Aunque en un primer momento el 112 situó la tragedia en la discoteca Teatre, posteriormente la Policía Nacional informó de que el fuego se había desatado presuntamente en el local llamado Fonda Milagros y que desde ahí se había extendido a Teatre y a otra discoteca, Golden, frecuentada por la comunidad latina.
Las primeras noticias hablaban de varias personas intoxicadas por el humo en popular zona de bares y discotecas de las Atalayas, pero una vez sofocadas las llamas se encontraron los primeros cadáveres.
El balance de víctimas mortales iba escalando a lo largo de la mañana, mientras se instalaba en el cercano Palacio de los Deportes un equipo de psicólogos para atender a familiares y amigos de las víctimas, entre ellos, el padre de una joven ecuatoriana de 28 años, que envió a su madre un audio de despedida.
"Mami, la amo, voy a morir" es el desgarrador mensaje que grabó la joven y que su padre, desconsolado, trasladó a los medios.
Las personas intoxicadas son dos mujeres de 22 y 25 años y dos hombres de 41 y 45 años, dos de las cuales han sido llevadas en ambulancias al Hospital Reina Sofía de Murcia y las otras dos han acudido a un centro sanitario por sus propios medios, según declaraciones a la emisora pública autonómica Onda Regional de Murcia de uno de los médicos que ha trabajado en la atención de los heridos desde primera hora de la mañana.
Se trata del incendio más mortífero registrado en España en un local de ocio desde la tragedia vivida en 1990 en la discoteca "Flying" de Zaragoza, donde murieron 43 personas.
La mayor tragedia en una discoteca tuvo lugar en Madrid el 17 de diciembre de 1983, cuando un incendio originado tras las cortinas del escenario de la discoteca Alcalá 20 acabó con la vida de 81 personas, la mayoría jóvenes.
Luto y condolencias
A través de las redes sociales se han sucedido los mensajes de pésame y solidaridad a lo largo de todo el día, con agradecimiento a la labor que están realizando los servicios de bomberos y emergencias.

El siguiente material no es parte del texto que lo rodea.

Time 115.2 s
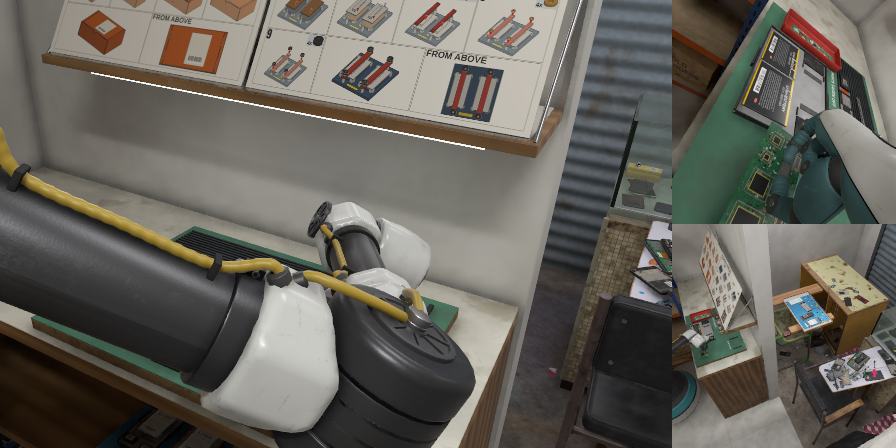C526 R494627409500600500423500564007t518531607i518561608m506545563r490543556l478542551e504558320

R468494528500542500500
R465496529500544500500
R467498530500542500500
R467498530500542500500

El presidente del Gobierno en funciones, Pedro Sánchez, ha trasladado al presidente murciano, Fernando López Miras, su apoyo y colaboración.
El líder del PP, Alberto Núñez Feijóo, también ha dado el pésame a los familiares de las víctimas a través de su cuenta en X, al igual que la vicepresidenta del Gobierno en funciones y líder de Sumar, Yolanda Díaz, quien ha expresado su "cariño" y condolencias.
El Ayuntamiento de Murcia y el Gobierno autonómico han decretado tres días de luto oficial por los fallecidos y las banderas ondearán a media hasta en los edificios públicos de la región hasta el miércoles.
Bares y locales de ocio de Murcia han acordado cerrar sus puertas esta tarde en señal de duelo, según ha informado La Federación de Empresarios de la Región de Murcia de Hostelería y Turismo (HoyTú).